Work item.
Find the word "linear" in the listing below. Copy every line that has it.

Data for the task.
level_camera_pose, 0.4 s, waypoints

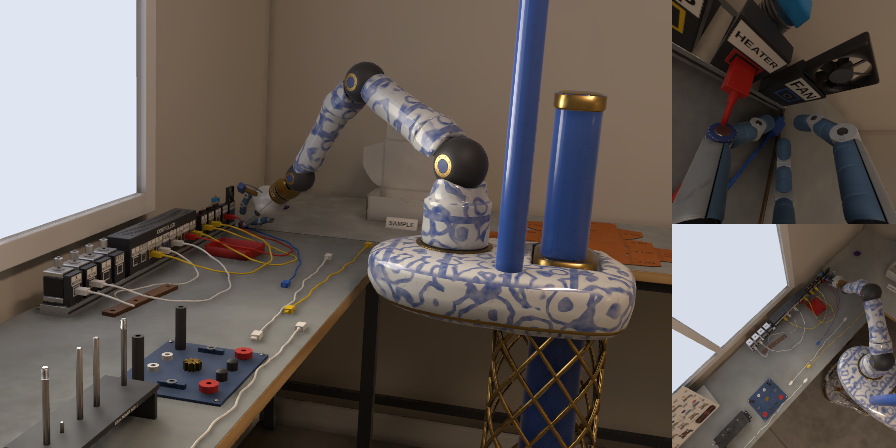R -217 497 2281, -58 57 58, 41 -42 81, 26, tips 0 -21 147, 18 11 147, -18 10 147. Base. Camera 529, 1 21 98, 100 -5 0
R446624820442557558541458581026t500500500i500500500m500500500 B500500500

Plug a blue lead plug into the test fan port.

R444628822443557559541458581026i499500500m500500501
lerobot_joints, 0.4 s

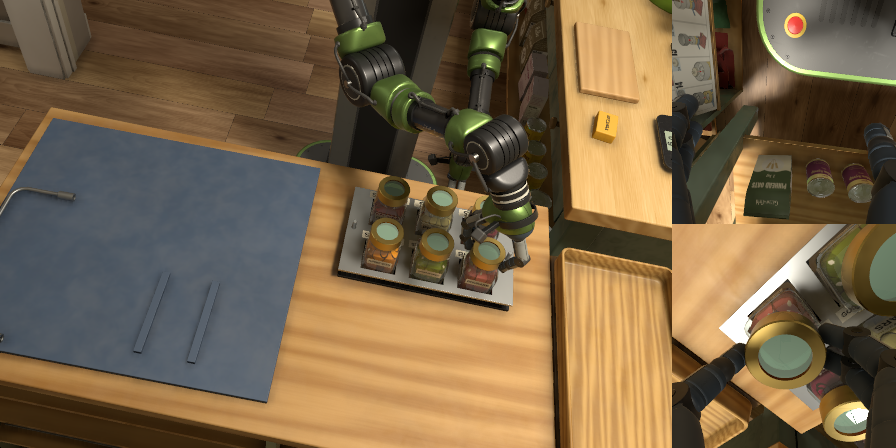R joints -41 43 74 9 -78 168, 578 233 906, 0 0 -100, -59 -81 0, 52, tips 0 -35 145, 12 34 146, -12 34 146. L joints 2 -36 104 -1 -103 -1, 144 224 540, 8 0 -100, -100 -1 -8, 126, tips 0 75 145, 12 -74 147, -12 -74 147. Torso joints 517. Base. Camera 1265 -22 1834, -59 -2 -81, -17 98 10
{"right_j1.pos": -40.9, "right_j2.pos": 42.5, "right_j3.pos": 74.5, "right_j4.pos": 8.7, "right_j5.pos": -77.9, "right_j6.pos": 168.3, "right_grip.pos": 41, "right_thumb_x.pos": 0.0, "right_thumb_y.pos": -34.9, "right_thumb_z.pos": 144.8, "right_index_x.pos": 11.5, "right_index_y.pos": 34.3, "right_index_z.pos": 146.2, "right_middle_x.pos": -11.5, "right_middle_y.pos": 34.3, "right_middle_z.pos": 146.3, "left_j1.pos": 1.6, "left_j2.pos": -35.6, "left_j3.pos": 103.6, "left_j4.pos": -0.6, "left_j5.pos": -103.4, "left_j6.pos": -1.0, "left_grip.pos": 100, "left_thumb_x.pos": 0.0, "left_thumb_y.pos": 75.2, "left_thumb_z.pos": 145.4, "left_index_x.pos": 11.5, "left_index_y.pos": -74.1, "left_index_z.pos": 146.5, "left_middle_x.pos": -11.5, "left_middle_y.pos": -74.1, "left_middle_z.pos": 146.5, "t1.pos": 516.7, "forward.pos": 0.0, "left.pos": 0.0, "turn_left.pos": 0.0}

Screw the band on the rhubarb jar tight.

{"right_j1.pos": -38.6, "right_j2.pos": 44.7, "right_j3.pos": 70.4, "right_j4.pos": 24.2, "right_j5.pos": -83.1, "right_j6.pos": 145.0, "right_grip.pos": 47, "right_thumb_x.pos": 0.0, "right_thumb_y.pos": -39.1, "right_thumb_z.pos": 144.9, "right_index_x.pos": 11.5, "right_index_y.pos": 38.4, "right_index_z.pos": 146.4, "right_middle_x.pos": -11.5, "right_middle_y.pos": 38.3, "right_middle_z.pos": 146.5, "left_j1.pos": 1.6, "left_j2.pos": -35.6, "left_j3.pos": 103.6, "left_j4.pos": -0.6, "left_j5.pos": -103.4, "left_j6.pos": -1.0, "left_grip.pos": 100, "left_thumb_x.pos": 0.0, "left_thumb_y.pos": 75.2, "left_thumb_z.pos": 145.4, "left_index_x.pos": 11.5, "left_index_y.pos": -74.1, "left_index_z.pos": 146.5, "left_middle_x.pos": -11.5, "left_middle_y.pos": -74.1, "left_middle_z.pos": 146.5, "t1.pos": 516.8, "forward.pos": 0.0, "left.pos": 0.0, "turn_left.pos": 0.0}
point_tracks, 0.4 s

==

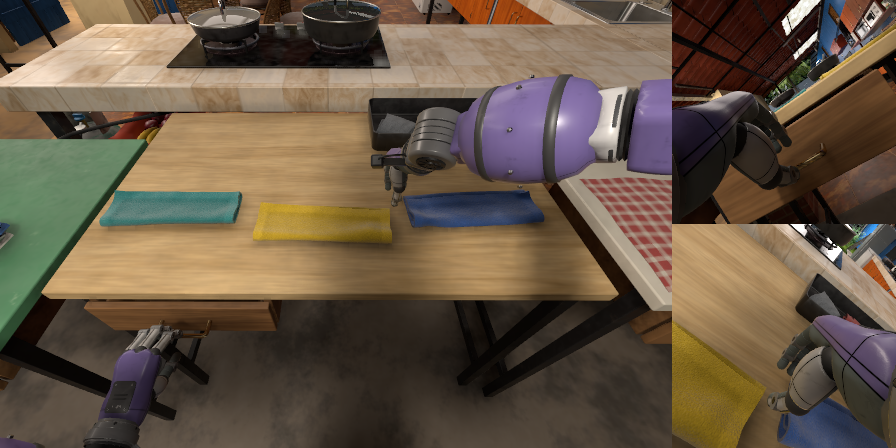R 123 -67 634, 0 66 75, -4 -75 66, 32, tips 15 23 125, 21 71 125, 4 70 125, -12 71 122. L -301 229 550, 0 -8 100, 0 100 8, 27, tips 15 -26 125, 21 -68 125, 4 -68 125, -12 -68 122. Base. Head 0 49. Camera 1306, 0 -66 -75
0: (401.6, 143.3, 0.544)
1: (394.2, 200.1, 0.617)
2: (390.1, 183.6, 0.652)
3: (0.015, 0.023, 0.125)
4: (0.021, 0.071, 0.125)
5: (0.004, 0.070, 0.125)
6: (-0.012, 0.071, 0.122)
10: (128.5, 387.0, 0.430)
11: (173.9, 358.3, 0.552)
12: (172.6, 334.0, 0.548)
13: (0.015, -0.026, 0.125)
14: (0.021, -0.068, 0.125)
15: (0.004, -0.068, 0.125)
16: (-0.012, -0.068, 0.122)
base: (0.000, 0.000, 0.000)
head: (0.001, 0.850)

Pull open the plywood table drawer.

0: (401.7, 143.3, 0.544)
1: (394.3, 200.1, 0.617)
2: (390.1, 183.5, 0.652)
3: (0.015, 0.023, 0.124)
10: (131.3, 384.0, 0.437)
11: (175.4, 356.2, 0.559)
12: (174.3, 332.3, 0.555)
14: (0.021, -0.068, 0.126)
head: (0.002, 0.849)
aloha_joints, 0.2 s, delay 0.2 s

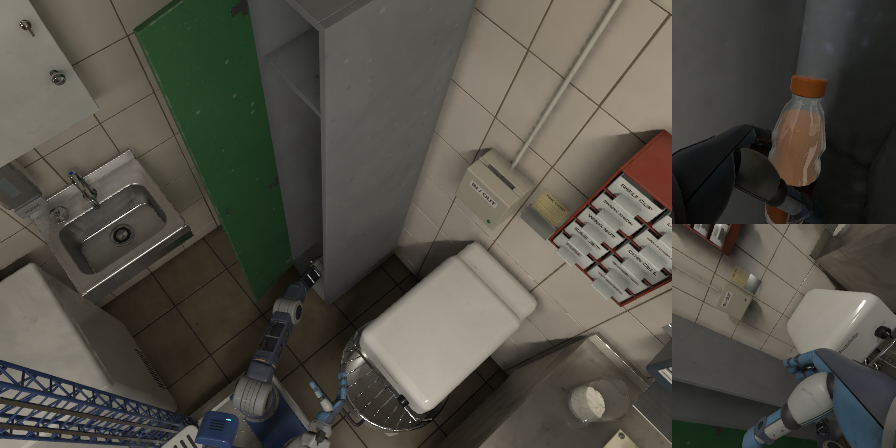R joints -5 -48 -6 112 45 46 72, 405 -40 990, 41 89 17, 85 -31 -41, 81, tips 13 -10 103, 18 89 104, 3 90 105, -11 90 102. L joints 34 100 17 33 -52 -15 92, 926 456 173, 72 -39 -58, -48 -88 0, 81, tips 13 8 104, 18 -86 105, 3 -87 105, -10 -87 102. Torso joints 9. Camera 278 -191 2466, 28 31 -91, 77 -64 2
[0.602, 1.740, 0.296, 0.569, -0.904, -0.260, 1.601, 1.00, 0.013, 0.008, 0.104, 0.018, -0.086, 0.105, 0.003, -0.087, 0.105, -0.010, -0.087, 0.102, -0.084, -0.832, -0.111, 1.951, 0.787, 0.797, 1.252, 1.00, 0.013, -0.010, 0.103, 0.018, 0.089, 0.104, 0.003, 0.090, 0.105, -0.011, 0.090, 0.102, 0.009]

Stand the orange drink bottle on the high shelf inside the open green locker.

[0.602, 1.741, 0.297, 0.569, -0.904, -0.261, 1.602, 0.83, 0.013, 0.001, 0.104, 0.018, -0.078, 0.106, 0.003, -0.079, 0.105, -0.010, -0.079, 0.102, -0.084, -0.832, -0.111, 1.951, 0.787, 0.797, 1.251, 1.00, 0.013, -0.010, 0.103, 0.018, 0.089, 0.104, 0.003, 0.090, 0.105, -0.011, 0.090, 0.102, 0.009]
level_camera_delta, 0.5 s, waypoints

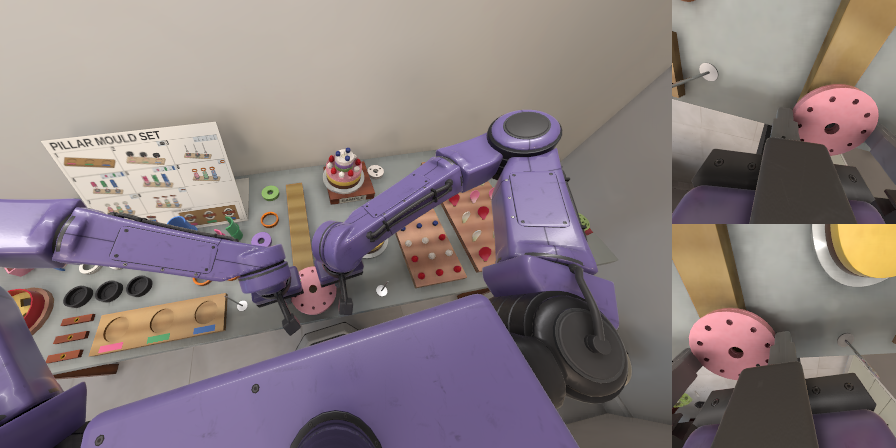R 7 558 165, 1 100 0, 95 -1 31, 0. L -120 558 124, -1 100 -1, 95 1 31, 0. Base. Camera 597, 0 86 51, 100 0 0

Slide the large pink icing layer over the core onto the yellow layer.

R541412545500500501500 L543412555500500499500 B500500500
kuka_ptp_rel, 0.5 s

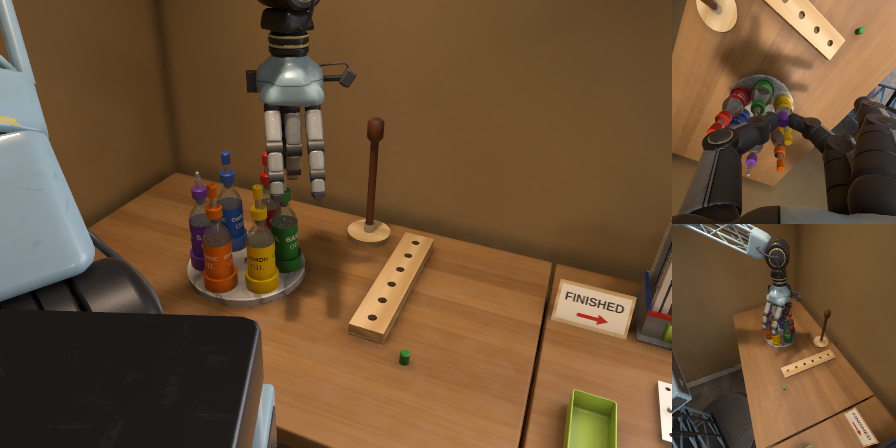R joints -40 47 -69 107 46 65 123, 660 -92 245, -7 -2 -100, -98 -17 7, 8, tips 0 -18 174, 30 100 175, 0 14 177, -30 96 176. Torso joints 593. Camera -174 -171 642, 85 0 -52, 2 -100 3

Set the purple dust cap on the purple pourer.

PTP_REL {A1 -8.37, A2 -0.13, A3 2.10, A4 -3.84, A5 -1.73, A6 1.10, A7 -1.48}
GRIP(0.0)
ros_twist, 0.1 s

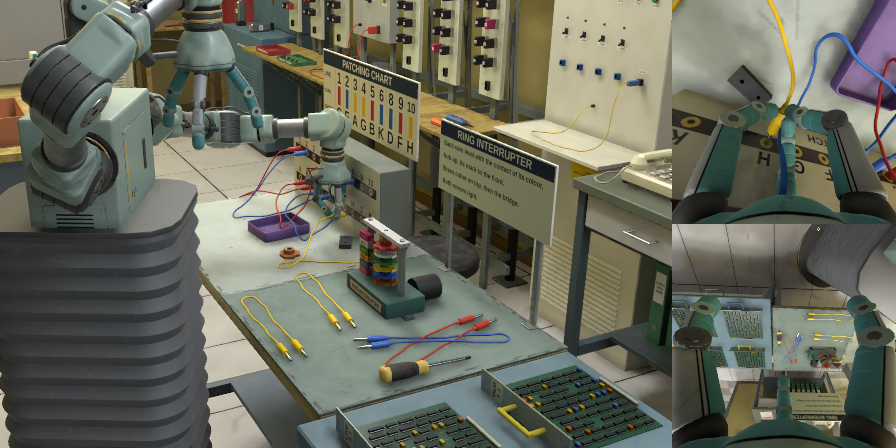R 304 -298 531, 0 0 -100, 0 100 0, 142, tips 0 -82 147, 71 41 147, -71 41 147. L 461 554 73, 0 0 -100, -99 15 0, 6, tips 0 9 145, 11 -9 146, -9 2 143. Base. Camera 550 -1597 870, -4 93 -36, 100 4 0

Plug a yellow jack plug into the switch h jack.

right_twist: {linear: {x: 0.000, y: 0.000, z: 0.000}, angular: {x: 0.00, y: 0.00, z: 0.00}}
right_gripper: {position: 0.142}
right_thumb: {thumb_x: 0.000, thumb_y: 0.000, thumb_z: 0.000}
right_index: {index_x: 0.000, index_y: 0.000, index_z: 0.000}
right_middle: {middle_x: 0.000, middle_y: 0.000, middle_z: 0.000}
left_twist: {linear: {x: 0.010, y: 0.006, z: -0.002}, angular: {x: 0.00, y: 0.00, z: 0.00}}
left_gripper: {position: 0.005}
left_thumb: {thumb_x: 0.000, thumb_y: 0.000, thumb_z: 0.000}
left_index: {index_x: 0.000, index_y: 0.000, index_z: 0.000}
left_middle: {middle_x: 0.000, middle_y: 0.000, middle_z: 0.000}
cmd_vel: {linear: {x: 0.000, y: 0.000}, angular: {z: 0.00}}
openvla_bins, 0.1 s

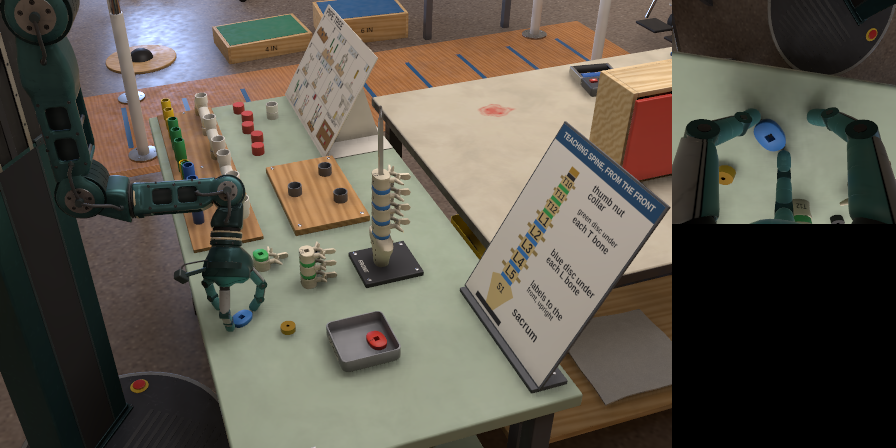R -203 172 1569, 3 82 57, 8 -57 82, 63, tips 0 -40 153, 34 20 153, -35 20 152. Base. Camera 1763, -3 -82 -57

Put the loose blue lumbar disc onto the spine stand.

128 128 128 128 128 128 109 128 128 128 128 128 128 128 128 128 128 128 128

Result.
right_twist: {linear: {x: 0.000, y: 0.000, z: 0.000}, angular: {x: 0.00, y: 0.00, z: 0.00}}
left_twist: {linear: {x: 0.010, y: 0.006, z: -0.002}, angular: {x: 0.00, y: 0.00, z: 0.00}}
cmd_vel: {linear: {x: 0.000, y: 0.000}, angular: {z: 0.00}}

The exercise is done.